A Hand-Me Down is a Good Thing for Reese Koffler-Stanfield at Wellington Classic Spring Challenge CDI

Koffler-Stanfield and "Kaspar" took the win in Saturday's Grand Prix Special CDI competition at the Wellington Classic Dressage Spring Challenge with a score of 67.667 percent.

Koffler-Stanfield and "Kaspar" took the win in Saturday's Grand Prix Special CDI competition at the Wellington Classic Dressage Spring Challenge with a score of 67.667 percent. Photo: © Mary Phelps

West Palm Beach – Siblings don't always like getting hand-me downs, but Reese Koffler-Stanfield isn't complaining about what her sister passed along to her last year – Goubergh's Kaspar, a 17-year-old KWPN gelding sired by Facet. Koffler-Stanfield and "Kaspar" took the win in Saturday's Grand Prix Special CDI competition at the Wellington Classic Dressage Spring Challenge with a score of 67.667 percent. The win came among a tough field of competitors, many of whom are aiming for this year's Dressage World Cup competition and the U.S. National Dressage Championships. "Excited" isn't a strong enough word to describe how Koffler-Stanfield felt after taking a win against some of America's best Grand Prix competitors. "I'm just really, really excited. It was great, super. I can't believe it," she said. On Friday, Koffler-Stanfield and Kaspar finished third in the Grand Prix de Dressage behind winners Shelly Francis and Dominion and second-place finishers Michael Barisone and Olympus.

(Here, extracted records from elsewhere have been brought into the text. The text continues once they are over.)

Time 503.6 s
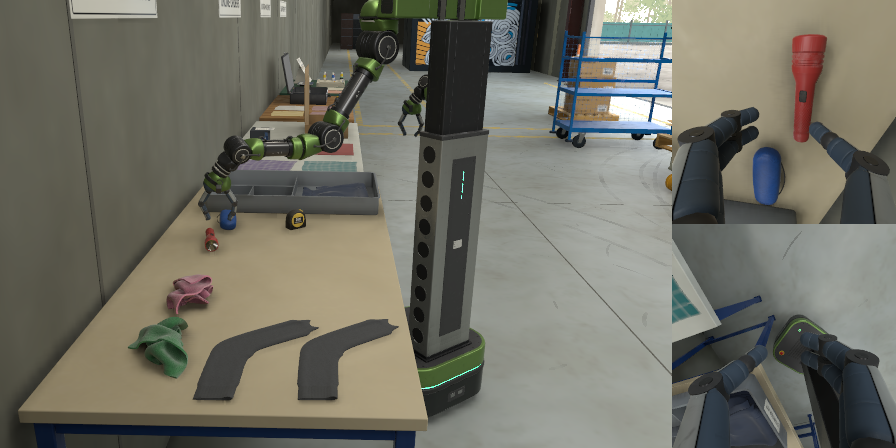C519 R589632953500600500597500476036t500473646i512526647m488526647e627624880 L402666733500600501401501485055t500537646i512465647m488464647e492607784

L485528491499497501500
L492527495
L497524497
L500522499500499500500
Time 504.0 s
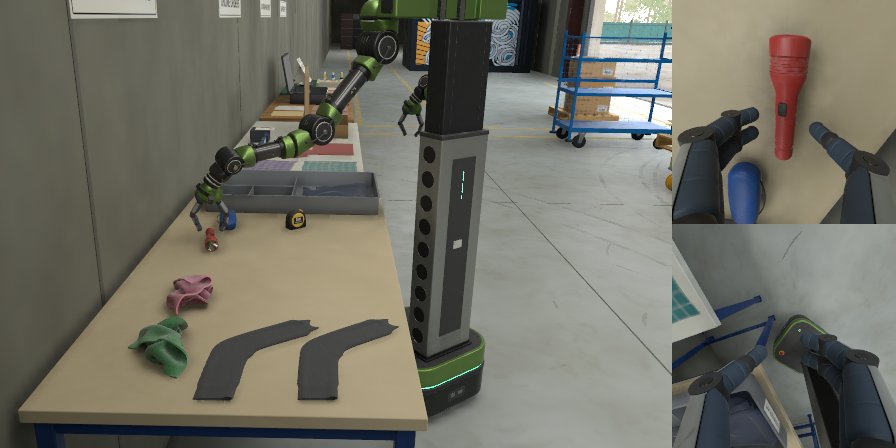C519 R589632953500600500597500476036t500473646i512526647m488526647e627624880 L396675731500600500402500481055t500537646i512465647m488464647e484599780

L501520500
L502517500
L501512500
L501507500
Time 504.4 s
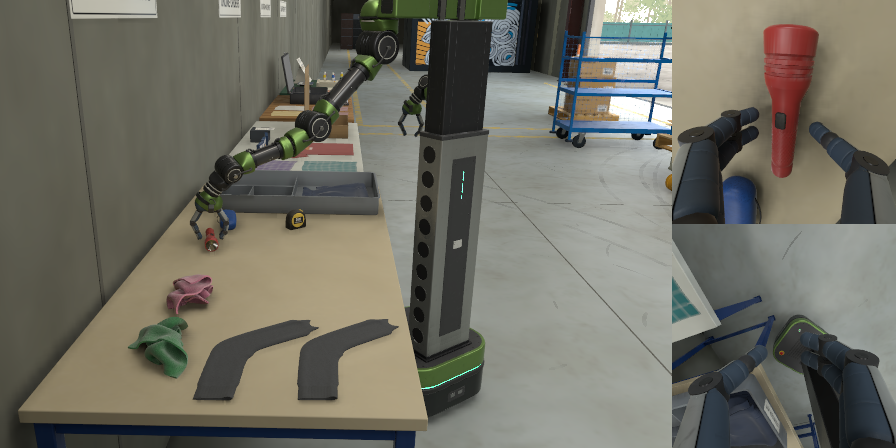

Koffler-Stanfield is based in Lexington, Kentucky. Her family purchased Kaspar last year from Suzanne Dansby Bollman and for most of last year, Koffler-Stanfield's sister, Lindsay, rode the horse. "That was the deal when we bought him. My sister had the ride for one year and she did super well, but then it was my turn," Koffler-Stanfield said. "He's a shared project and it was hard for her to give him up, but she's happy for me."


Photo: © Mary Phelps

Saturday's Grand Prix Special was only Koffler-Stanfield's third competitive ride on Kaspar. The pair's first Florida Grand Prix was at the Gold Coast Dressage Association Opener and Koffler-Stanfield said "it was a tough Grand Prix. Kaspar wanted to do the Grand Prix by himself. But, the next day, we came back and got 67 percent in the Grand Prix Special."

Koffler-Stanfield was a successful young rider before turning professional. She has worked with Conrad Schumacher and works most often with Kathy Connelly. Connelly is currently in Europe, which left Koffler-Stanfield without her coach at the Wellington Classic Dressage Spring Challenge. Lucky for her, George Williams stepped in as substitute. "He came in and helped with my warm up and was just awesome. He took over the coaching reins and made me feel really confident," Koffler-Stanfield said.

Reese Koffler-Stanfield with Mom groom Margie Koffler

Reese Koffler-Stanfield with Mom groom Margie Koffler Photo: © Mary Phelps

Williams wasn't the only one helping her this weekend. Her mom, Margee Koffler, flew in from Kentucky to be her groom and Koffler-Stanfield said she also had lots of support from her husband, Travis, and her many students, among them Kentucky's First Lady, Jane Beshear. All of them have made it possible for her to leave home and spend two months on the Florida show circuit. "My husband, my family and my students have been awesome in helping to make this happen," she said. "They all said go enjoy it and go for your dreams."

Her immediate dream is qualifying to compete at the National Dressage Championships in Gladstone this summer. Her sister has competed there before and Koffler-Stanfield would like to do it as well and she's hoping that Kaspar will get her there. "It's great to have an opportunity on a horse like him. I've ridden two other horses at Grand Prix and trained one to Grand Prix, but Kaspar is the first really big opportunity to make it to Gladstone."

Gladstone is yet an unknown, but Koffler-Stanfield does already know one thing – she's having a blast on the Florida winter circuit. And, if she gets really lucky, she'll make it to her other dream – competing in the 2010 World Equestrian Games in Kentucky. "Wouldn't that be great? I was born and raised in Kentucky so it would be an honor in my home state."